Vai haver sempre problemas, vai haver sempre o que não corre como querias que corresse, o que vai doer mais do que esperavas que doesse (e basta doer um pouco que já é dor a mais), vai haver sempre pedras, calhaus, pelo caminho, quedas de que vais demorar mais a levantar, medos que vais demorar mais a superar.
Não vai nada ficar tudo bem.
Não vás em cantigas, em palavras que só querem vender o que não existe, a banha de uma cobra cruel que é a da alegria empacotada. Não queiras a felicidade permanente, até porque isso não existe; não queiras a vida perfeita, o trabalho perfeito, o amor perfeito, até porque isso não existe, e se existisse seria uma perfeita seca, um perfeito tédio, um perfeito, e oco, vazio.
Não vai nada ficar tudo bem.
Vais falhar, vais falhar muito; vais perder, vais perder muito. Mas também é no meio da falha e da derrota, e da perda, que vais entender melhor quem és, de onde vens, para onde sentes.

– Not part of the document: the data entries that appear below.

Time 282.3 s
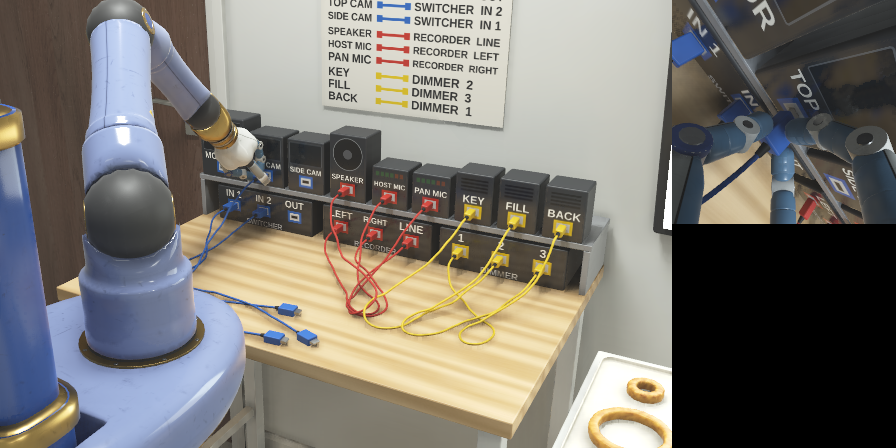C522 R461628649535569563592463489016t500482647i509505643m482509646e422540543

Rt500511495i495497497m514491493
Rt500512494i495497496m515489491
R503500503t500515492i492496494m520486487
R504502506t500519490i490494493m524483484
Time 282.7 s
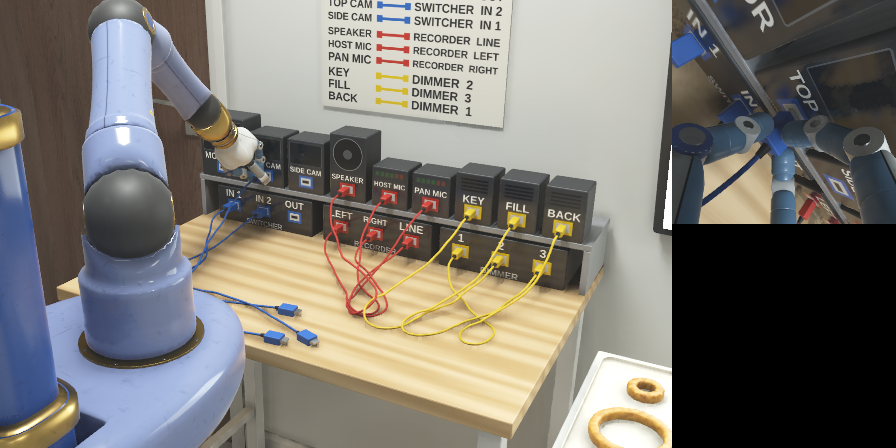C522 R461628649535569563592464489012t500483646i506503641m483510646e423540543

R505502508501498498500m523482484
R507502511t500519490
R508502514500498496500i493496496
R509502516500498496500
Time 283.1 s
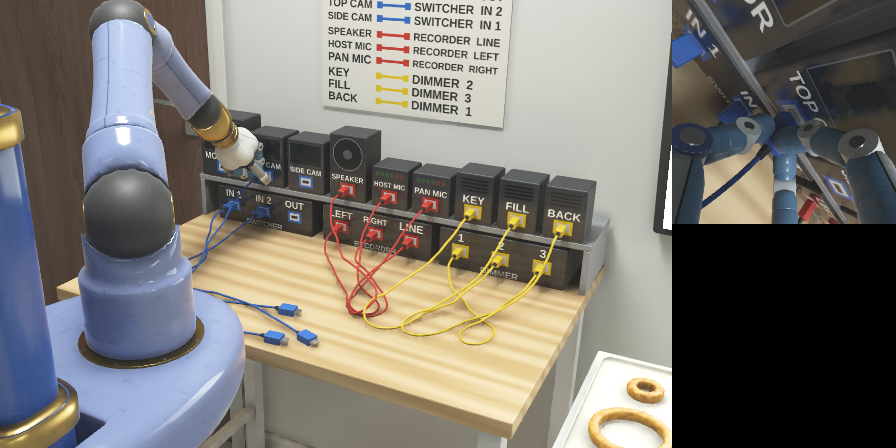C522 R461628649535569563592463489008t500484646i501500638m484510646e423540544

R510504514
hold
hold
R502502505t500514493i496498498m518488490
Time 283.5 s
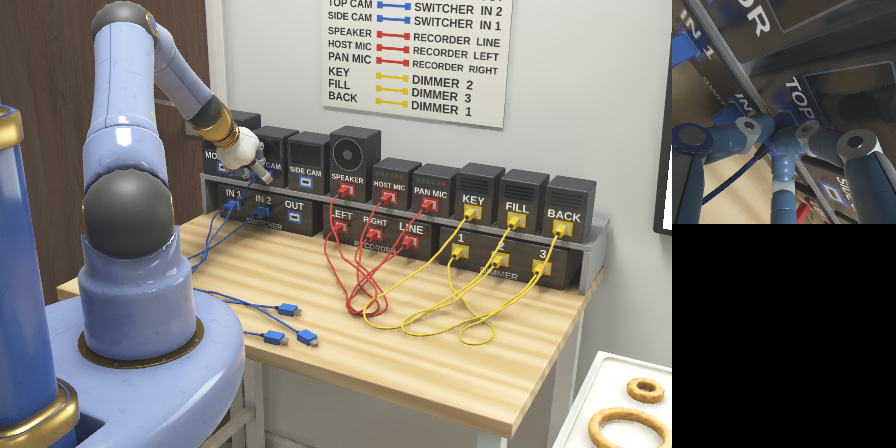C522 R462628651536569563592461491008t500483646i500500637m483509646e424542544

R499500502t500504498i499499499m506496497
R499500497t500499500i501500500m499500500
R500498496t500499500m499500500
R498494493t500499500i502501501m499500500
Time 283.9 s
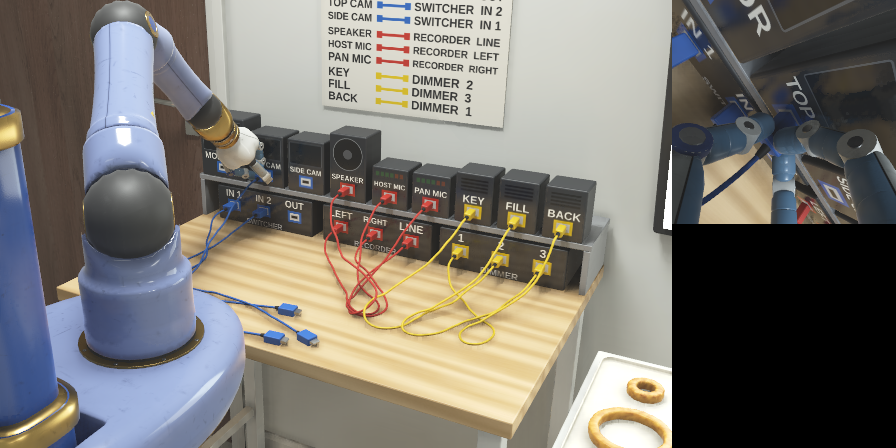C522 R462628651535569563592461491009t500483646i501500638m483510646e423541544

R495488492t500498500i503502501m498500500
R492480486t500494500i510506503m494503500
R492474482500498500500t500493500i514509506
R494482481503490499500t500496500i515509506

É no meio da falha, da derrota, da perda, que ganhas a beleza que interessa, a que chega do começo de ti, do que não tem pele, do que não sabemos definir. Adapta-te, habitua-te, encontra a poesia na lista do supermercado, na roupa a estender na varanda, no mau tempo que por vezes te assola. Resiste, caminha, treme porque é humano tremer. E desfruta. Sobretudo isso. Desfruta do que te aparece pelo caminho. Seja o dia fácil cheio de sol, seja o dia cinzento cheio de nuvens. Desfruta de tudo. Em dias de sol qualquer um tem luz.
Não vai nada ficar tudo bem.
E é assim que está tudo certo.”
Uma vida preenchida para fugir ao silêncio
Na publicação mais antiga deste conjunto, Pedro Chagas Freitas refletiu sobre o ruído usado para esconder o vazio e sobre a procura de aprovação por parte dos outros.
“Inventamos tanta merda para nos esquecermos de nós.
Para não sabermos quem somos. Enchemos a vida de ruído para que o silêncio, o espaço vazio, não magoe tanto. A vida existe quando a verdade existe, a verdade do fundo, a que pode doer mas que liberta. A liberdade existe quando a verdade existe. Inventamos tanta merda para nos esquecermos de nós.
Não queiras a liberdade artificial, a vida artificial. Não queiras a felicidade enlatada. Prefere a tua, a que vem de ti. Não queiras a aprovação do outro, o conforto da validação do outro. Antes ser criticado pelo que és do que aplaudido pelo que não és.
Inventamos tanta merda para nos esquecermos de nós.”